3 Simple Ways Pharmacists Can Prevent Superbug Spread


The emphasis on hand hygiene in hospitals as a way of reducing the spread of superbugs has traditionally been focused on health care providers' handwashing habits.

The emphasis on hand hygiene in hospitals as a way of reducing the spread of superbugs has traditionally been focused on health care providers’ handwashing habits.

However, patients should also be reminded about the importance of handwashing, since they’re becoming more active in health systems and thus exposed to more multidrug-resistant organisms (MDRO).

A recent research letter published in JAMA Internal Medicine showed how patient hand hygiene has been overlooked as a strategy to reduce superbugs.
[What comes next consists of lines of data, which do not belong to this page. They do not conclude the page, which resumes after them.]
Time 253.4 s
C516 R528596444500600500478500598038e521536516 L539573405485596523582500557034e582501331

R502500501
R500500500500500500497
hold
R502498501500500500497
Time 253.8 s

Study author Lona Mody, MD, MSc, told Pharmacy Times about the following 3 ways health-system pharmacists can get involved in coaching patients about hand hygiene:

1. Pharmacists can provide a simple infographic on common indications for hand hygiene, such as when the patient’s hands are visibly dirty or have come into contact with something potentially contaminated.

2. Pharmacists can also target recently discharged patients who have functional disability, wounds, catheters, and feeding tubes.
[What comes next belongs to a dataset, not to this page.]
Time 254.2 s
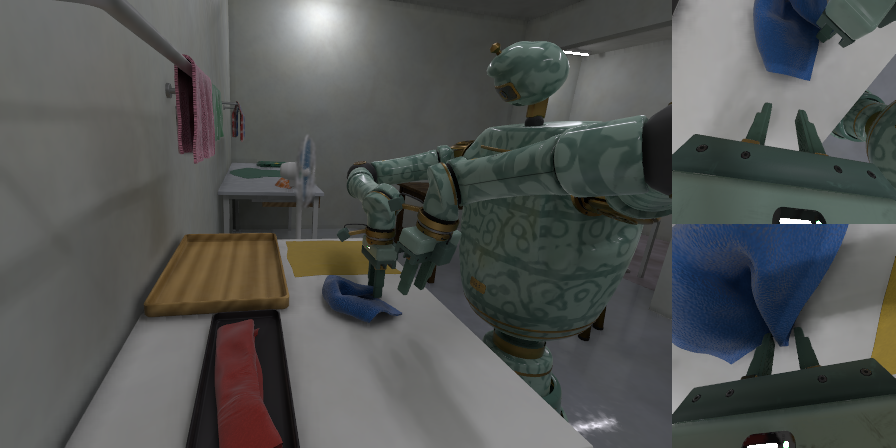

3. A hand hygiene station near a pharmacy can be beneficial. Next to the station, pharmacists can place a sign that says, “Ask your pharmacist about hand hygiene.”

Dr. Mody noted that hand hygiene has always been a challenge in health care settings, but most research has focused on health care workers, so her study team decided to examine patients instead.

“Patients want to be active, much more then in past,” Dr. Mody explained. “However, when people leave their room often, they’re more likely to touch other areas of a health facility’s environment, health care workers, and other patients—increasing chances of acquiring MDRO.”

Dr. Mody’s research looked at the baseline, new acquisition, and duration of MDRO on patients’ hands. Those involved in the study were newly admitted to post-acute care facilities from acute care hospitals. Six post-acute care facilities in Detroit and southeast Michigan were involved in the study.

The newly admitted patients gave consent to have their dominant hand sampled. The researchers took samples of their palm, fingers, and around the nails at baseline, day 14, monthly for up to 180 days or until discharge.

More than 350 patients were followed for 806 visits. More than half of the patients were women, and they had a mean age of around 75 years.

The researchers discovered that 24% of the patients had MDRO on their hands at discharge from an acute care hospital and at admission to the post-acute care facility.

At baseline, vancomycin-resistant Enterococcus (VRE) was found in 13.7% of patients, methicillin-resistant Staphylococcus (MRSA) was found in 10.9%, and Gram-negative bacilli resistant to ceftazidime, ciprofloxacin, or imipenem (RGNB) was found in 2.8% of patients.

During follow-up, 34.2% of patients were colonized with MDRO, and around 10% of patients had acquired 1 or more new MDRO.

Around 7%, 6.3%, and 3.1% of patients had newly acquired VRE, MRSA, and RGNB, respectively. The researchers noted that MRSA and VRE colonization was more likely to be persistent than RGNB.

Around 67% of patients whose hands showed evidence of MDRO still had colonization at discharge.

The researchers concluded that current quality measures don’t adequately address patient hand hygiene, and they noted that patient handwashing hasn’t been a routine practice in hospitals.

“Increasing numbers of seniors bringing hospital superbugs through the revolving door of the post-acute care facilities for short stays (as opposed to living long term) means new policies and innovations are needed to stop the superbugs from spreading more deeply into the post-acute care facilities, or for that matter in acute care hospitals, and going into the community,” Dr. Mody told Pharmacy Times.